Ice and rock

The geologist is able to read the rocks and terrain features, deciphering a geological history that stretches at least 1.5 billion years back in time. Folgefonnhalvøya is a peninsula that has been exposed to powerful and varied forces.

Sediments formed on what was once ocean floor, and later congealed under enormous weight into metamorphic rock. Tectonic plates colliding or pushing past each other then folded the rock and pushed high mountains toward the sky.

 

Møsevatnet
Møsevatnet - © Randi

Ice as sculptor

The fjords and valleys that we see today were carved out by the massive icecap that covered western Norway and most of Scandinavia during not one but a series of more than 40 ice ages over the course of the last 2.7 million years. Geologically speaking, that is very recent!

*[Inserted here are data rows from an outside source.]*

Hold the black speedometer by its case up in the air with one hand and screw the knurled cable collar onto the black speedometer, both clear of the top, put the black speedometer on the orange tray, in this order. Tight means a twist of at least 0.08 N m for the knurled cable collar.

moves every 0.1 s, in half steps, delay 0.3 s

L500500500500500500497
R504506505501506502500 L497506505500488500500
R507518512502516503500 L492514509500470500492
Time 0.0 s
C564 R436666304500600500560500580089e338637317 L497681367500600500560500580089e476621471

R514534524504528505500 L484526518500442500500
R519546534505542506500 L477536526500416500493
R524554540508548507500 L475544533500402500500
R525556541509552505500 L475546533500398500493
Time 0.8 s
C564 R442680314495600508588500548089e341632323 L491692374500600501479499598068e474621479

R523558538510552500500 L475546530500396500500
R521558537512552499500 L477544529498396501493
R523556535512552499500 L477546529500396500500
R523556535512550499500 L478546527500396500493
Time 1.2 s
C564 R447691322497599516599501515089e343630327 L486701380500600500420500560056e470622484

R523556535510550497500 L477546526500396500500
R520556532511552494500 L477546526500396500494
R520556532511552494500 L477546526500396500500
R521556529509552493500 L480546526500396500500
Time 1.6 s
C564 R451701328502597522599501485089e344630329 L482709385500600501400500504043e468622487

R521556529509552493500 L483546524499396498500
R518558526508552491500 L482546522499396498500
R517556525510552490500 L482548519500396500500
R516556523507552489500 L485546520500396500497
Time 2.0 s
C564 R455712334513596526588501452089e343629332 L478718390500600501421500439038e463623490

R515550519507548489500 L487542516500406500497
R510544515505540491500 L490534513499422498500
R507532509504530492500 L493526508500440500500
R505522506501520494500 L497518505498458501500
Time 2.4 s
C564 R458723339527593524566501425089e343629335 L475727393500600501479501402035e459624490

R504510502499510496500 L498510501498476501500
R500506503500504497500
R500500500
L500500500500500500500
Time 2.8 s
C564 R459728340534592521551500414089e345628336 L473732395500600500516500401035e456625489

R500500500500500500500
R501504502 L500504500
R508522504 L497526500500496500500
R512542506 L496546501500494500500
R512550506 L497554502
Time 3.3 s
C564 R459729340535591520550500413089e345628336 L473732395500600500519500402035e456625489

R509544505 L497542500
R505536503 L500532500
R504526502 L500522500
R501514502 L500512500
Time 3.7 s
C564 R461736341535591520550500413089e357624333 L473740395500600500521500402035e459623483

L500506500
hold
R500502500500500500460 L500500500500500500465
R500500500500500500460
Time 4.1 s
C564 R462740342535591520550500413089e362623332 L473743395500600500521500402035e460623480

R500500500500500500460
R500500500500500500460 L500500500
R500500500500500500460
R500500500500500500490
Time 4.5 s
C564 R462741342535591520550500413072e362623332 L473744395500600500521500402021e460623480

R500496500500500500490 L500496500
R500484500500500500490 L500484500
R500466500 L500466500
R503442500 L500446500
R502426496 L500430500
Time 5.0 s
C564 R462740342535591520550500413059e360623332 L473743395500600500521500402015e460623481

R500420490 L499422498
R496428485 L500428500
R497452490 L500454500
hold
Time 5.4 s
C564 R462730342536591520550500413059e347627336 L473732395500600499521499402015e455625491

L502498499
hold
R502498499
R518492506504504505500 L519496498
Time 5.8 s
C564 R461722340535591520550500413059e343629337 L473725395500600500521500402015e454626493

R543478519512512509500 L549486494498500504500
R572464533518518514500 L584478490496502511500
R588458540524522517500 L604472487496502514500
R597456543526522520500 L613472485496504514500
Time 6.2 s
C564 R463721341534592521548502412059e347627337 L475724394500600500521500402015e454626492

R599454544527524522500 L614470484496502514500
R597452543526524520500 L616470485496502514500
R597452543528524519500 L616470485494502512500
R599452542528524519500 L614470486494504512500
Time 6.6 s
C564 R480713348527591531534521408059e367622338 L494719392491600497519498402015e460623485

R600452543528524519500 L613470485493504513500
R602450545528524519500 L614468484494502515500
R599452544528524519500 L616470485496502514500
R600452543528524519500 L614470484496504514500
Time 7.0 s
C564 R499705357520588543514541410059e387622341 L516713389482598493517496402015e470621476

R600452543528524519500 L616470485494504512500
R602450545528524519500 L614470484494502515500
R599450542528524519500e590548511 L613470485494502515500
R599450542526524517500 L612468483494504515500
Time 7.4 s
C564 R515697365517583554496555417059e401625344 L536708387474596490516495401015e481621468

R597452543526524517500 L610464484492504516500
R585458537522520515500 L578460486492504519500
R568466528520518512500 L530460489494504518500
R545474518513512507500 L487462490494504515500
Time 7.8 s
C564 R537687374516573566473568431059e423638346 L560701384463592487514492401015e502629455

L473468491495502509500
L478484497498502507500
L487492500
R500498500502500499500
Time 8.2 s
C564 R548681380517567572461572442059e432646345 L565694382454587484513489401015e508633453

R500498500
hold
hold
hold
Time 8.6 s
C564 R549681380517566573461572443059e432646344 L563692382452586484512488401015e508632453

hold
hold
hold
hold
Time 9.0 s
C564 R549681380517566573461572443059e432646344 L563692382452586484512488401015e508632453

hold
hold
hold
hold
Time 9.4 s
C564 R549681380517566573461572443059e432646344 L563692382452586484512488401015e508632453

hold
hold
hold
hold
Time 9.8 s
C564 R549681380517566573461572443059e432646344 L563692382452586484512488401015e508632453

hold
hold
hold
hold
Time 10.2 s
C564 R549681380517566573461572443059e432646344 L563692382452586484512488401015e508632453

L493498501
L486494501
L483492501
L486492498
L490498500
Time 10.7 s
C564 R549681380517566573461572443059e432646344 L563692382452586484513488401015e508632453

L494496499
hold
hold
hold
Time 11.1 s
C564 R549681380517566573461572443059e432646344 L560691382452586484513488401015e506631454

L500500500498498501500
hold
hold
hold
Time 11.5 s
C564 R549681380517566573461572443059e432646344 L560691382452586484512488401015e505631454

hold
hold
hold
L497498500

Today, the landscape is still being shaped – by the continued grinding of icefalls, and mountains that scale off and cleave due to repeated winter freezing and spring thaw, raging rivers, erosion and rock-slides.

 

Faldingar i migmatittgneis © Jan Rabben
Faldingar i migmatittgneis - © Jan Rabben

At the National Park Centre and the Stone Park in Rosendal you can learn more about how to read the signs that reveal the history of magnificent Folgefonna. For an extended exploration of the fascinating interplay between ice and stone, consider hiking the Geological Path. This well-marked path goes from Nordrepollen, in the innermost reaches of the Maurangsfjord, to the glacier arm called Botnabreen.